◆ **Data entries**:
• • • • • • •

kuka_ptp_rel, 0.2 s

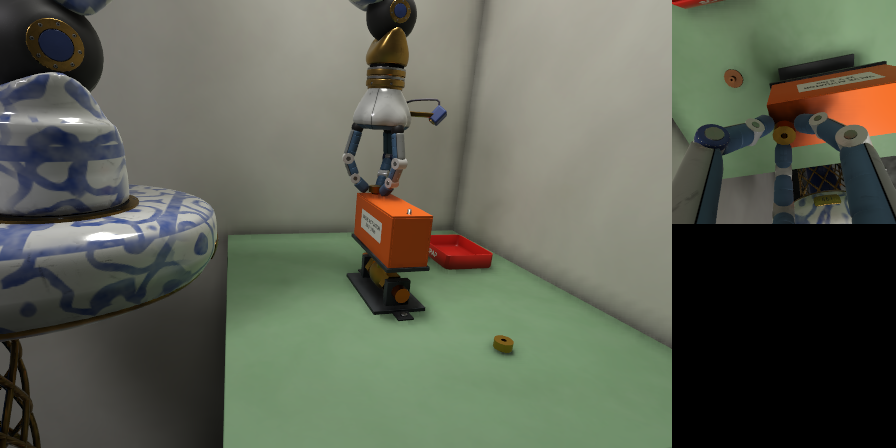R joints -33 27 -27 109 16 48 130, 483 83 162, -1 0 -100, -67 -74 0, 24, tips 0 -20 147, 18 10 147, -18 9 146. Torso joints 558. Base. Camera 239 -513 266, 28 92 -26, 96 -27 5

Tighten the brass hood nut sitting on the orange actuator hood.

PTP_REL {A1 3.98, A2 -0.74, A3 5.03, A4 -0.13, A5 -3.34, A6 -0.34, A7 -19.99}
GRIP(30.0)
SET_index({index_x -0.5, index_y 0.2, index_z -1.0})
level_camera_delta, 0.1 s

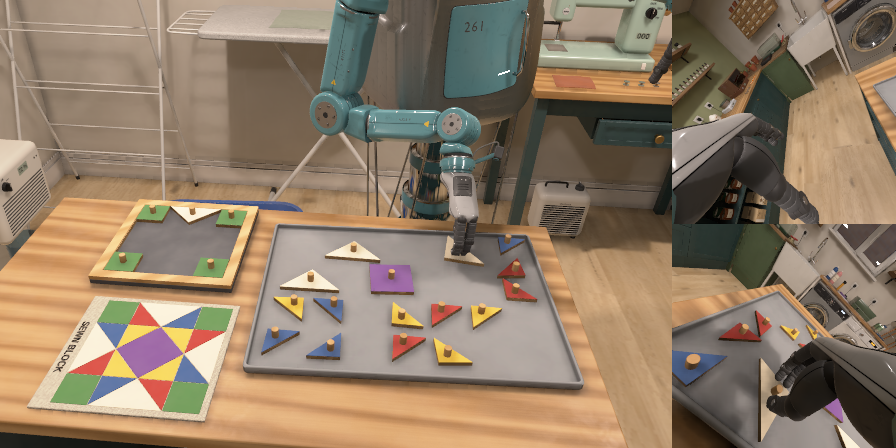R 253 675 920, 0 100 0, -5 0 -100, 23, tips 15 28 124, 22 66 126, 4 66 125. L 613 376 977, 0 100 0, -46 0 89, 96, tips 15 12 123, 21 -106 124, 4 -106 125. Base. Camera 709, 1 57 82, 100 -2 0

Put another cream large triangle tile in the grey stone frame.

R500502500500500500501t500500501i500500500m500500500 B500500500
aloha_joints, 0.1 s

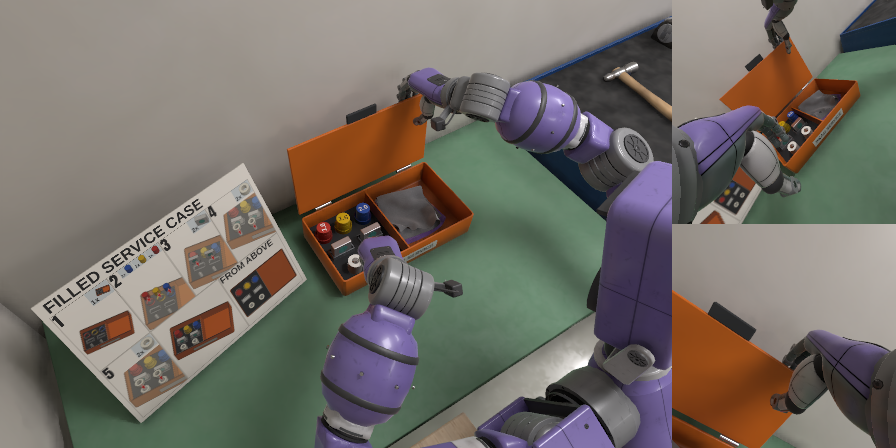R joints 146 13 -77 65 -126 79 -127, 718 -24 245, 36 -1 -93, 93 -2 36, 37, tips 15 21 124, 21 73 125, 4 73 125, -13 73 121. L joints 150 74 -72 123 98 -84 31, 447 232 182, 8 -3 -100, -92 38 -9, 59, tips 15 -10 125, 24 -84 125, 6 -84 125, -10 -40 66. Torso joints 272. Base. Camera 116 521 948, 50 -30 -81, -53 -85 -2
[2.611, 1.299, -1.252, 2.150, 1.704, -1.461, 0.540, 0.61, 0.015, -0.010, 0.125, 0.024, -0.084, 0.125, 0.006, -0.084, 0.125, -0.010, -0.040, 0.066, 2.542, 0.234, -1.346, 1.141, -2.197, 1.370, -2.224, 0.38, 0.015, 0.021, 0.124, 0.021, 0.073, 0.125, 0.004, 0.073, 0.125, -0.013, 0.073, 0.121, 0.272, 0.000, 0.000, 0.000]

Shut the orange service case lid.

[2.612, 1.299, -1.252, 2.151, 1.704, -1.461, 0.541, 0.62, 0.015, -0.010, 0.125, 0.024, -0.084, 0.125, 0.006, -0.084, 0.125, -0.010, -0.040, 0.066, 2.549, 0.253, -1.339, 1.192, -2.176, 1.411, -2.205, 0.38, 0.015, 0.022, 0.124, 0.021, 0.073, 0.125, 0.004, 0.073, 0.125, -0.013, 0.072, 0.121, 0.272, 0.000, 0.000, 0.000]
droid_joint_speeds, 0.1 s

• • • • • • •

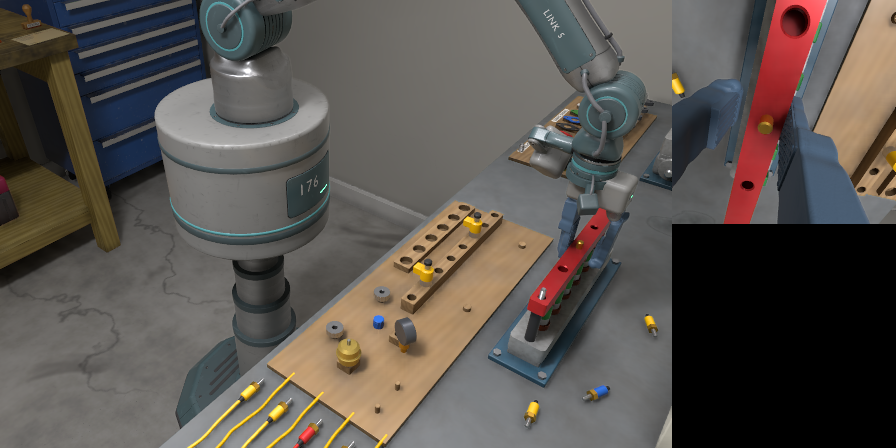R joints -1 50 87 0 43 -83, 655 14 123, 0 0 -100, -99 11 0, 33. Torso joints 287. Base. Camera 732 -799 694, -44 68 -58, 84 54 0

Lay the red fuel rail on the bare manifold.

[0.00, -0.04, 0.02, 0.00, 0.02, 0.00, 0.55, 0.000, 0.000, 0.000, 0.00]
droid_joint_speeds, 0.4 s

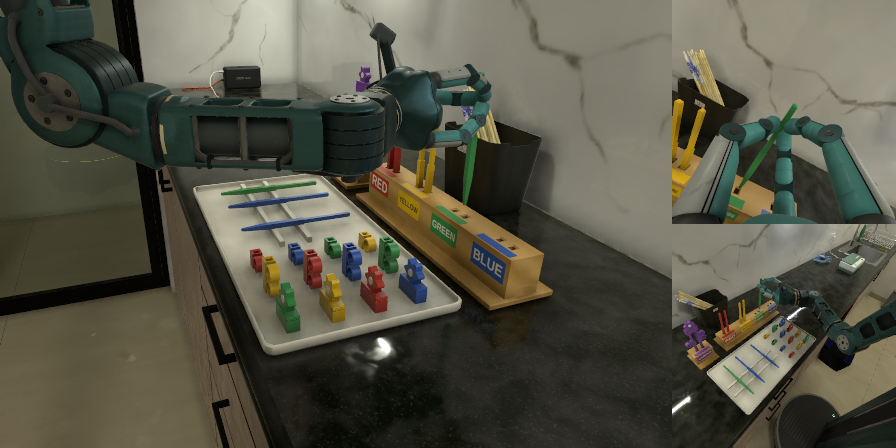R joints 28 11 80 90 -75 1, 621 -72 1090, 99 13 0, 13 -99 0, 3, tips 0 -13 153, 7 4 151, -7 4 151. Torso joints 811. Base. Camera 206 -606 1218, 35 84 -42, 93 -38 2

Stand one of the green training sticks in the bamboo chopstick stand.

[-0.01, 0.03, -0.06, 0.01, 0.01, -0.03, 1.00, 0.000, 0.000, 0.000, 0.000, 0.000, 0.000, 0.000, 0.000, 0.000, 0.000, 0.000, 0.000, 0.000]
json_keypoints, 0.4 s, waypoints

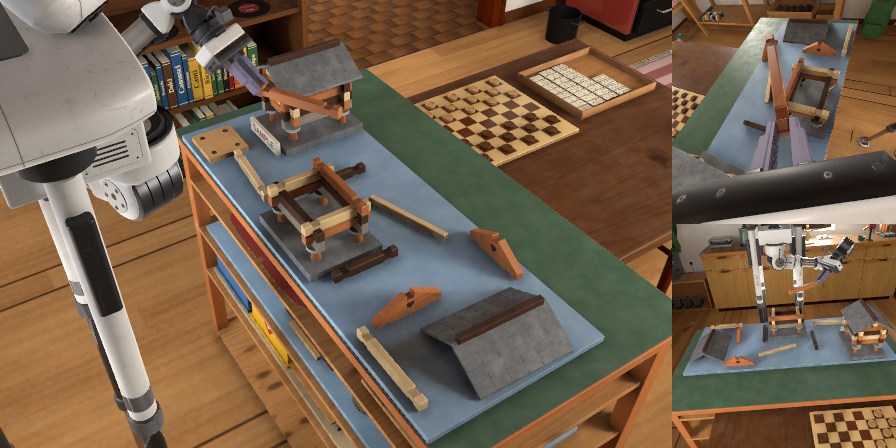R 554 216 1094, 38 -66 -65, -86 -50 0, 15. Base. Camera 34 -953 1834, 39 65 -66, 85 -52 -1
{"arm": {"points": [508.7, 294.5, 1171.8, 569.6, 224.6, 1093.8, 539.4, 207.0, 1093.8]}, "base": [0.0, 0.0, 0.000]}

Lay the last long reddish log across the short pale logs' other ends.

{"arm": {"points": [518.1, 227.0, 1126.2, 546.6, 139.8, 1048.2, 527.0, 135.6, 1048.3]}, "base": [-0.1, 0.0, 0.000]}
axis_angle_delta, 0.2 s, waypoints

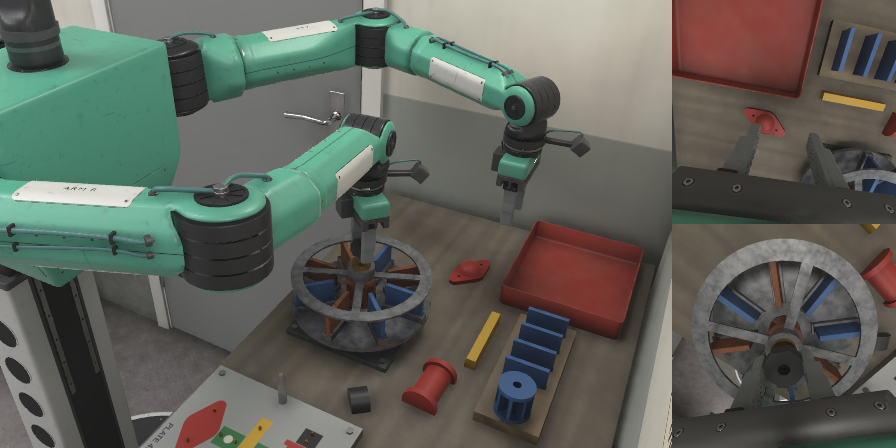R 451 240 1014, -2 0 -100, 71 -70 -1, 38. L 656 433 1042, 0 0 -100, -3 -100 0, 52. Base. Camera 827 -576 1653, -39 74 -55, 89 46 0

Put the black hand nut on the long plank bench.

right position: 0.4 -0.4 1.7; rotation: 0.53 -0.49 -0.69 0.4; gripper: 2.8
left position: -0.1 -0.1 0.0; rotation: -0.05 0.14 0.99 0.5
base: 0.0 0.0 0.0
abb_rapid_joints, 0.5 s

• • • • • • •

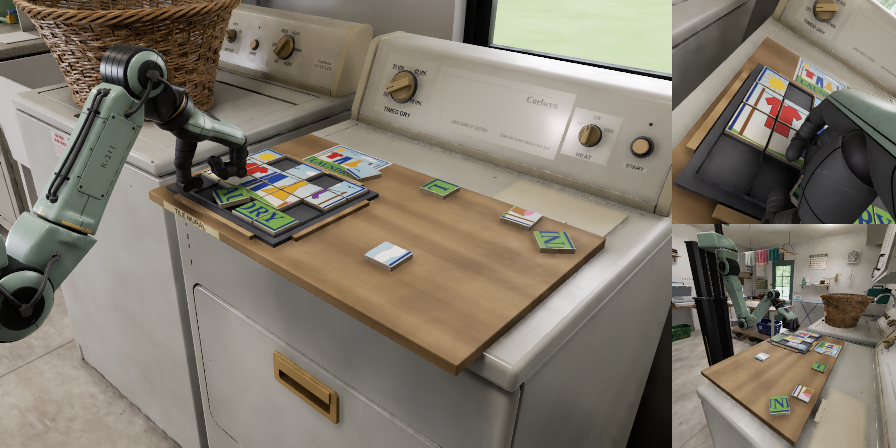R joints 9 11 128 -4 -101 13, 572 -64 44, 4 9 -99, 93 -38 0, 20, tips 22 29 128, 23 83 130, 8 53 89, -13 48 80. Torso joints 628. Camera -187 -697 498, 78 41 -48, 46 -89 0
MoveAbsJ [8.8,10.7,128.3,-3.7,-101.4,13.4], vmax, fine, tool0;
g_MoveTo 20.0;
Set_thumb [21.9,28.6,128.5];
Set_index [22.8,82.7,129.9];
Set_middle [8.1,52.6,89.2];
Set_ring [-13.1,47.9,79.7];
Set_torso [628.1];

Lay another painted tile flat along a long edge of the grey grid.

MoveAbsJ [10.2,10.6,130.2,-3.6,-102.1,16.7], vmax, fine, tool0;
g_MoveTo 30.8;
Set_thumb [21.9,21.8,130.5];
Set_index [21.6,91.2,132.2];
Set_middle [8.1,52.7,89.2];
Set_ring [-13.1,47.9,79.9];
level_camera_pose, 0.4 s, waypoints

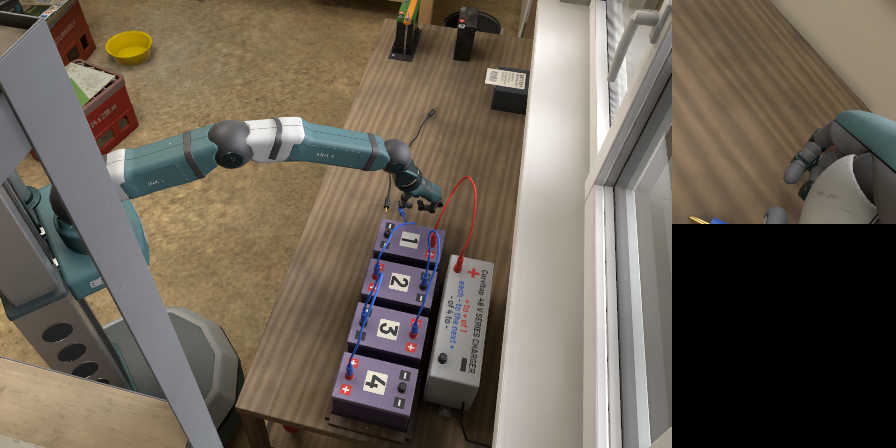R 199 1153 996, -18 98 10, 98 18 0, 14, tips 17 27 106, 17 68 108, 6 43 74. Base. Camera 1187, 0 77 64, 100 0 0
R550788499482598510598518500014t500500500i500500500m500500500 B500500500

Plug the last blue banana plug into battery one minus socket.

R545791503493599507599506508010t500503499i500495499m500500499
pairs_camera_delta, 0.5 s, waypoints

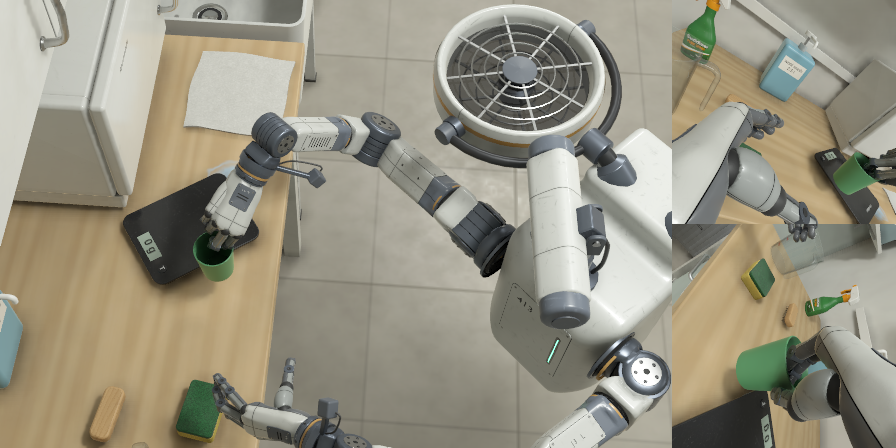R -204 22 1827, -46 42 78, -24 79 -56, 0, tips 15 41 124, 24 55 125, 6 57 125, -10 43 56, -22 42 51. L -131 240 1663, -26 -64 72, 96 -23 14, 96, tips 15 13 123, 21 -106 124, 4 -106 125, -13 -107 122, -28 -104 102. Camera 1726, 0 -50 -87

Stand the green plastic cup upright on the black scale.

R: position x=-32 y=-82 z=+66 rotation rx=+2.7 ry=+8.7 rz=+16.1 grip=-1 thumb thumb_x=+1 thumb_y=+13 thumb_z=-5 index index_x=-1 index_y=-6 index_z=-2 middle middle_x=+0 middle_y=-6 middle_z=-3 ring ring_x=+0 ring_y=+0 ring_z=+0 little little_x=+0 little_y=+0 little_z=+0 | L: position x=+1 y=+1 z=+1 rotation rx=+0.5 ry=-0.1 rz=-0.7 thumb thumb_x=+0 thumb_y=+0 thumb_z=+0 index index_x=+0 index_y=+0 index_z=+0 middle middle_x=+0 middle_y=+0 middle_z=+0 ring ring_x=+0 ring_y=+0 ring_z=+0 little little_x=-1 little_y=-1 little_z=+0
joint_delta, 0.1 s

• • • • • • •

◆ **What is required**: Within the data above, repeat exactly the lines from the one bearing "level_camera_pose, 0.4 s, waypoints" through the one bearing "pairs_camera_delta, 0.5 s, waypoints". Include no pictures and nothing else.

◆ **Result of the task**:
level_camera_pose, 0.4 s, waypoints

R 199 1153 996, -18 98 10, 98 18 0, 14, tips 17 27 106, 17 68 108, 6 43 74. Base. Camera 1187, 0 77 64, 100 0 0
R550788499482598510598518500014t500500500i500500500m500500500 B500500500

Plug the last blue banana plug into battery one minus socket.

R545791503493599507599506508010t500503499i500495499m500500499
pairs_camera_delta, 0.5 s, waypoints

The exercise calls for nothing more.